他冷笑了一声,就在项一公为叶青缠住的同时,这位胆大包天的巨盗,倏地一脚直向那马车座上踢去。
只听见“砰”的一声,车座倏地飞起,轰隆一声,落在雪地之上,顿时摔了个木屑纷飞。同时间,却由车座之内,滚出了一大一小两口黑漆描金的箱子。
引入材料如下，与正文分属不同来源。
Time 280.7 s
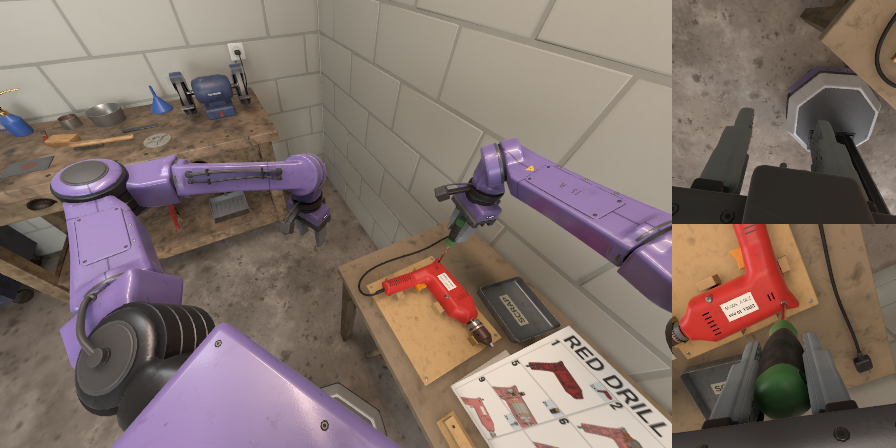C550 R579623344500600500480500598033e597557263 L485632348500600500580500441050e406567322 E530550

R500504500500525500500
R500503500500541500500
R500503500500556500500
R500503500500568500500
柳焦不禁狂喜,大叫了一声,直向雪地里这两口箱子扑去。
可是这时候,那一旁的柴木三太郎也急了,那伪装马车夫的捕头金老七也急了。
他二人,自两个不同的地方,各自大吼了一声,双双向柳焦扑去。
金老七一声断喝,道:“朋友,你纳命来吧!”
紫金刀以雷霆万钧之势,挟着刺耳的尖风,直向柳焦顶门上劈去。
在同时同刻,那柴木的武士刀,更是闪起了一道锋芒,直向柳焦拦腰斩去。
双方的势子,可谓都是极为紧凑,绝不容瓦上霜柳焦有瞬息的转身机会。
可是这位来自川西的巨盗,确实有令他骄傲的功夫。
在这间不容发之际,只听他发出了一声狂笑,就见他那矮小的身躯,在雪地上倏地腾身而起。
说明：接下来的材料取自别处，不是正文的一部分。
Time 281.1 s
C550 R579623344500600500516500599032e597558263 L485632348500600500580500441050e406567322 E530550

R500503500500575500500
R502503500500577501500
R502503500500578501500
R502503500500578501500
那种起势,如同是海燕穿云也似,快如闪电,快得令身侧二人,几乎无法控制住自己手上的兵刃。
你看吧,柴木的武士刀,直向金老七的肚子砍来。
而金老七的紫金刀,却挟着劲风直向柴木三太郎的头顶上直劈了下来。
二人都不由大吃了一惊!
日本人对于“封闭”的招式,是有相当研究的,这个时候,他那矮粗的短腿向前跨出了一步,武士刀用最快的速度往回一抽,接着往空一举,直向金老七紫金刀上猛磕了过去。
只听“当”的一声。
柴木三太郎“啊哟”一声,武士刀左颤右荡,只震得他虎口破裂,鲜血顺腕而下。
要命金老七的右手,同时炙热如焚,紫金刀也差一点出了手。
他的身子由于冲势过猛,“噔噔噔”一连跑出了十来步,最后还是用刀在雪地里用力一栽,要不然他是非倒下不可了。
瓦上霜柳焦一个普通的起式,就令二人相继吃亏,他不由哈哈大笑了起来。
紫金旗“呼”的一声,展了开来;然后在空中来回地展动了几次。
这狂傲技高的矮子,露出了满口的白牙道:“你们谁不怕死就上吧!”
东洋人的武士精神是了不起的。
柴木三太郎大吼了一声,他鲜血淋漓地持着那口武士刀,赶上了一步,一刀劈下。
柳焦向右一闪,柴木平刀再次斩来。
柳焦长笑了一声,身形向上一拔,可是东洋人却也未可轻视。
柴木三太郎显然也知道,如果失去了这批珠宝之后,下场是不得了的,所以他现在是真急了。
就在瓦上霜柳焦身形拔起之时,东洋人施出了他们日本剑道的一式绝招。